Antoine Genest-Grégoire, PhD candidate at Carleton University

According to the researchers, that is also part of the objectives: to change the behavior of taxpayers, certainly, but also that of manufacturers so that they focus on products that are less harmful to health. Large manufacturers could also reformulate some of their drinks to avoid the tax.

A provincial responsibility

As this tax has public health objectives, it is therefore the provinces that must impose it, specifies the study.

The principle is not so much to collect revenue, but to change behavior, also specifies Luc Godbout, professor at the University of Sherbrooke and principal researcher in public finance at the Research Chair in Taxation and Public Finance. Luc Godbout looked into the matter in 2014-2015 when he chaired the Québec Taxation Review Committee. Already at the time, the idea of ​​reinvesting the revenue from the tax in sectors to directly fight against obesity was mentioned.

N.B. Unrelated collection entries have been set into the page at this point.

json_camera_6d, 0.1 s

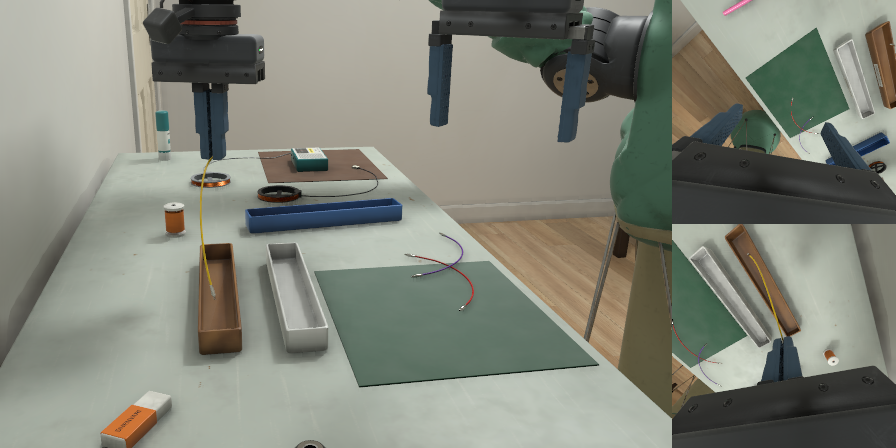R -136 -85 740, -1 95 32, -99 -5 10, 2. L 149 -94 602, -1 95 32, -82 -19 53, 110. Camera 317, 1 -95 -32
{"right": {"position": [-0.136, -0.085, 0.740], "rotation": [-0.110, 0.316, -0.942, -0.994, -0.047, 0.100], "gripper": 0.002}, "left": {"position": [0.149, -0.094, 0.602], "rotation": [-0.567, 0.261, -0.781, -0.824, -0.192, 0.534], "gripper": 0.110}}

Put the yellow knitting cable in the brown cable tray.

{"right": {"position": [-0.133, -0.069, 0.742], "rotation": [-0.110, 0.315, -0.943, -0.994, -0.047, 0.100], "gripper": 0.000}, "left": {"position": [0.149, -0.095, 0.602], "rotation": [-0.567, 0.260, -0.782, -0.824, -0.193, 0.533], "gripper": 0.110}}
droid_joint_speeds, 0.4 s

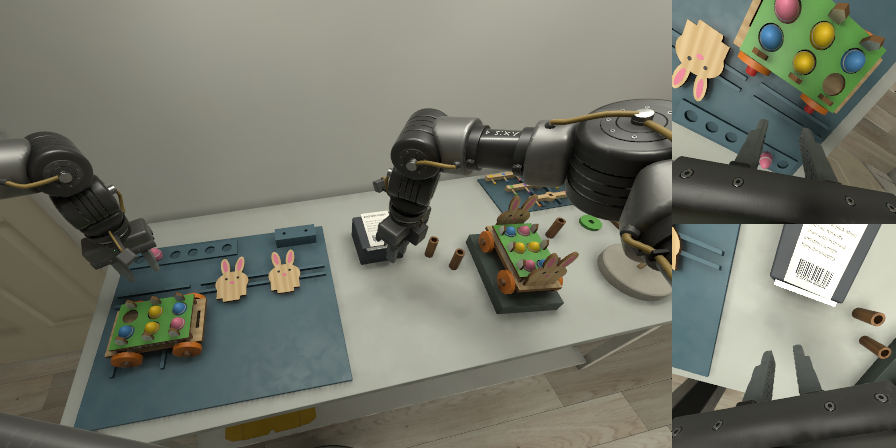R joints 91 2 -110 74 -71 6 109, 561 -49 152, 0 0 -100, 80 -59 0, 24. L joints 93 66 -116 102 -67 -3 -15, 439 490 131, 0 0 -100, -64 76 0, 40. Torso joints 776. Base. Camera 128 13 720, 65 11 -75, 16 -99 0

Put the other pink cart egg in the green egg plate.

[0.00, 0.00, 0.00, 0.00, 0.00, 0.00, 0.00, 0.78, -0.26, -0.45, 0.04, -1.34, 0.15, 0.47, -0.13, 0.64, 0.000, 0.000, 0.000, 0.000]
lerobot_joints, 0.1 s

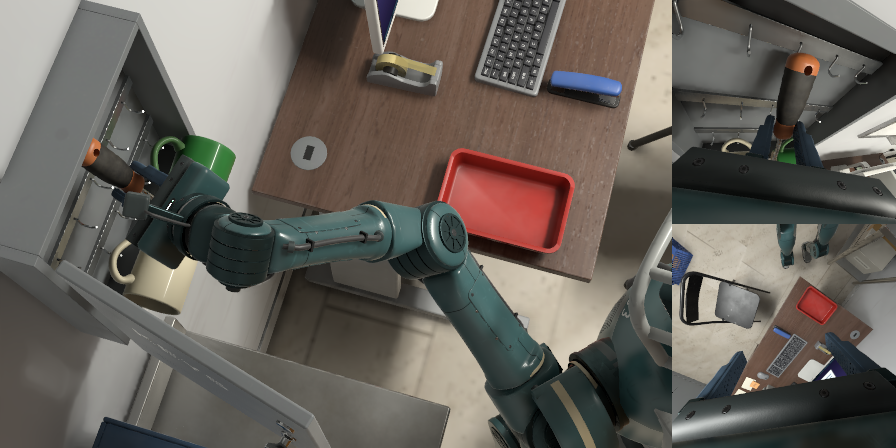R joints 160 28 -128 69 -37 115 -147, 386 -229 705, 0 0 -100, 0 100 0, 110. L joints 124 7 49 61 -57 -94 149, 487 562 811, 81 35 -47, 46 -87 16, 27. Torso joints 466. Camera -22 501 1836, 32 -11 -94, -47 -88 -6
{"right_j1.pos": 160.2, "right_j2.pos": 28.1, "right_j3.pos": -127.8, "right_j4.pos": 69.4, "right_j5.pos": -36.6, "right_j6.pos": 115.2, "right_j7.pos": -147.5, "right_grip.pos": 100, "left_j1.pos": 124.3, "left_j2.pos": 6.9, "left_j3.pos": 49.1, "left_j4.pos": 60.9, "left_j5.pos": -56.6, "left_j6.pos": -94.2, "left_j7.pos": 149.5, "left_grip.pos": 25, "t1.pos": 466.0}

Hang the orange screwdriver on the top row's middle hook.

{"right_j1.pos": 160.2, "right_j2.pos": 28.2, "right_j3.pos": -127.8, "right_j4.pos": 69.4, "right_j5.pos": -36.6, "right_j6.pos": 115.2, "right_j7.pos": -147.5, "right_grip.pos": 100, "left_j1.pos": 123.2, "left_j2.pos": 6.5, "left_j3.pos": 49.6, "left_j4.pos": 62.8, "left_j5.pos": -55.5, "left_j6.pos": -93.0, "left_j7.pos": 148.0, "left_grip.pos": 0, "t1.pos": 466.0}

“Revenue from a tax aimed at changing behavior can be used directly to finance public expenditure also linked to the objective of such a tax. The payment of amounts drawn from the Quebec carbon market into a fund used to finance the electrification of transportation and the fight against [contre les] climate change responds to this logic, as does the fact that the sums raised by the taxation of cannabis are dedicated to a fund for the prevention of the harmful consequences of the consumption of this product, ”we can read in this new report.

The authors have adopted the INSPQ definition of “sweetened drink” which therefore includes “non-alcoholic beverages, whether carbonated or not, containing added sugars. More specifically, they mainly include soft drinks, fruit drinks, tea and coffee (ready-to-serve) as well as sports drinks and energy drinks that contain added sugar”.

Calling all

What impact would the imposition of a tax on your consumption of sugary, carbonated or other drinks have?